Kevin Smith

No. 41
- Position: Safety

Personal information
- Born: April 2, 1967 (age 59) Newport, Rhode Island, U.S.
- Listed height: 5 ft 11 in (1.80 m)
- Listed weight: 204 lb (93 kg)

Career information
- High school: Rogers (Newport)
- College: Rhode Island
- NFL draft: 1991: undrafted

Career history
- Pittsburgh Steelers (1991); Calgary Stampeders (1993)*;
- * Offseason or practice squad member only
- Stats at Pro Football Reference

= Kevin Smith (safety) =

American football player (born 1967)

Kevin Anthony Smith (born April 2, 1967) is an American former professional football safety who played for the Pittsburgh Steelers of the National Football League (NFL).

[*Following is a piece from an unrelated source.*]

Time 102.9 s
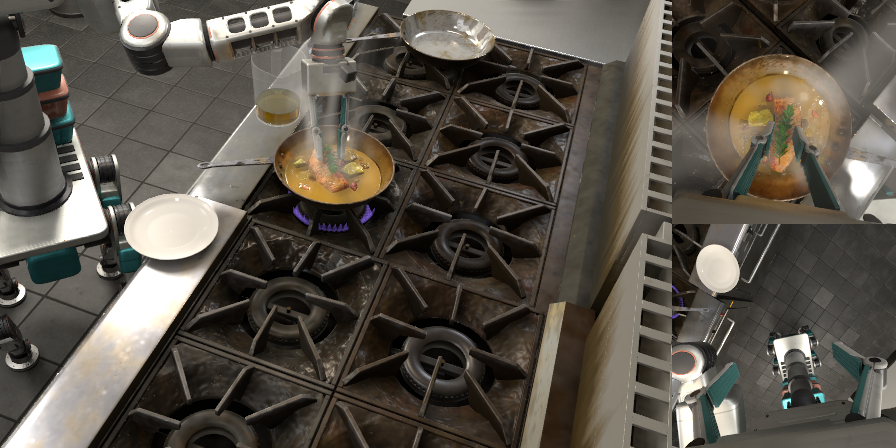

He played college football for the Rhode Island Rams.

==Early life==
Kevin Anthony Smith was born on April 2, 1967, in Newport, Rhode Island. He attended Rogers High School in Newport.

==College career==
Smith enrolled at the University of Rhode Island to play college football for the Rams. He was a four-year letterman from 1987 to 1990.

==Professional career==
After going undrafted in the 1991 NFL draft, Smith signed with the Pittsburgh Steelers on April 25. He was released on August 26 but re-signed the next day. He played in all 16 games, starting one, at safety for the Steelers during the 1991 season. Smith also played special teams. He became a free agent after the 1991 season and re-signed with Pittsburgh on February 20, 1992. The Steelers allocated him to the World League of American Football to play for the Frankfurt Galaxy. However, he never played for the Galaxy. He was waived by the Steelers on August 31, 1992, after the final game of the 1992 preseason.

Smith signed with the Calgary Stampeders of the Canadian Football League (CFL) for the 1993 season. On June 25, 1993, it was reported that he had been released.